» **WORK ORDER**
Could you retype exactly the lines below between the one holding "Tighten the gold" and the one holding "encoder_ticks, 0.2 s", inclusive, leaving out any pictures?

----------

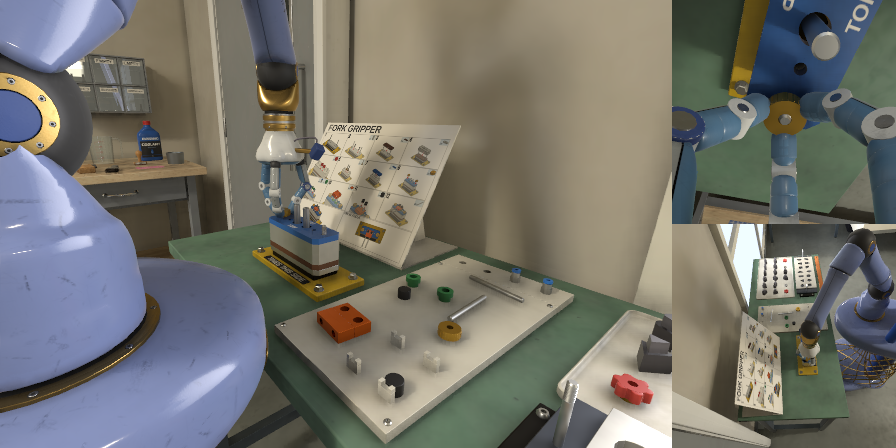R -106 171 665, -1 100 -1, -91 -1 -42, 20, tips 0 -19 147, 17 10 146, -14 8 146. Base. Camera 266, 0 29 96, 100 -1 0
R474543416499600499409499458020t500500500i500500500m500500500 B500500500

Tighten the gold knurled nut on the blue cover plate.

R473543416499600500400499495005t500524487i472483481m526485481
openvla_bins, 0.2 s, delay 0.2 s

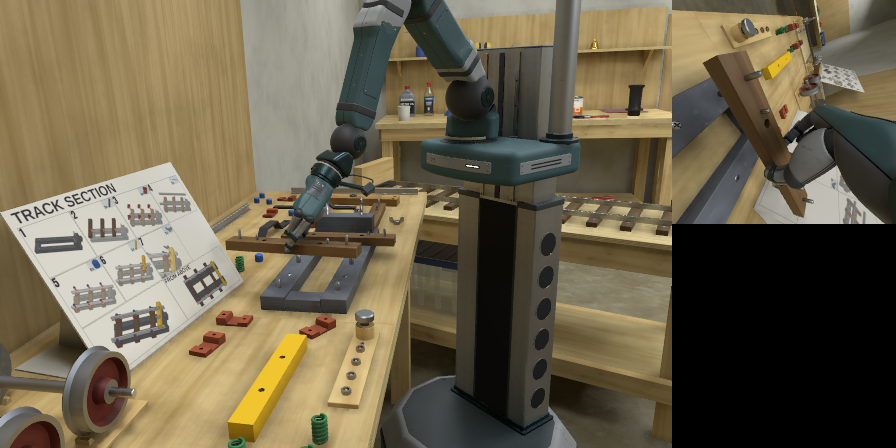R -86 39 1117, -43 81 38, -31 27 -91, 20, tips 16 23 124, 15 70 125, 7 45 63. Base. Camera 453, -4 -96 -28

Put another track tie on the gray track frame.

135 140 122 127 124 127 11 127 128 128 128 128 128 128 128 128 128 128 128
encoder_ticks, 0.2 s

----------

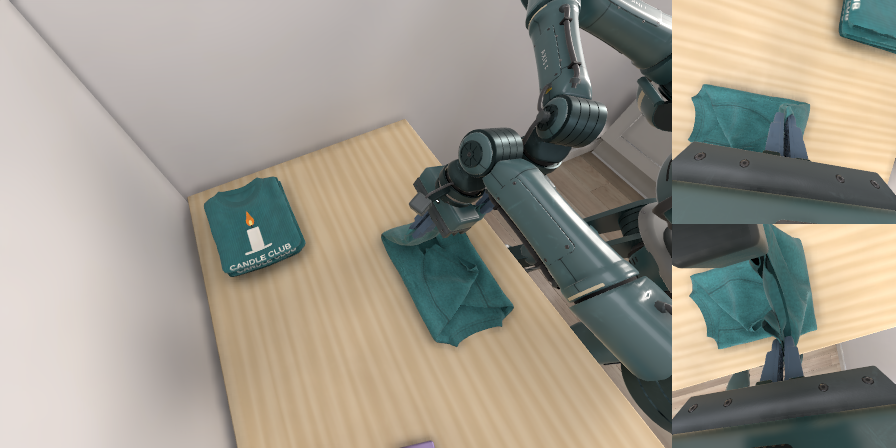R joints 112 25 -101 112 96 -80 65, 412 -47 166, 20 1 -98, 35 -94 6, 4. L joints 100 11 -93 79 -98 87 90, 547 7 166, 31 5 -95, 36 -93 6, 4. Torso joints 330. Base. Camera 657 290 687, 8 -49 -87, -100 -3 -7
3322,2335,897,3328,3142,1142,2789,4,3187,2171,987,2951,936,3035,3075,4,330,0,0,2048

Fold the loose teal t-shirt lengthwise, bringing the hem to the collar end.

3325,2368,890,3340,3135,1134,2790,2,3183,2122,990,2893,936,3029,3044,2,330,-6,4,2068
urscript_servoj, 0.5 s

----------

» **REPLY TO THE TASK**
Tighten the gold knurled nut on the blue cover plate.

R473543416499600500400499495005t500524487i472483481m526485481
openvla_bins, 0.2 s, delay 0.2 s

R -86 39 1117, -43 81 38, -31 27 -91, 20, tips 16 23 124, 15 70 125, 7 45 63. Base. Camera 453, -4 -96 -28

Put another track tie on the gray track frame.

135 140 122 127 124 127 11 127 128 128 128 128 128 128 128 128 128 128 128
encoder_ticks, 0.2 s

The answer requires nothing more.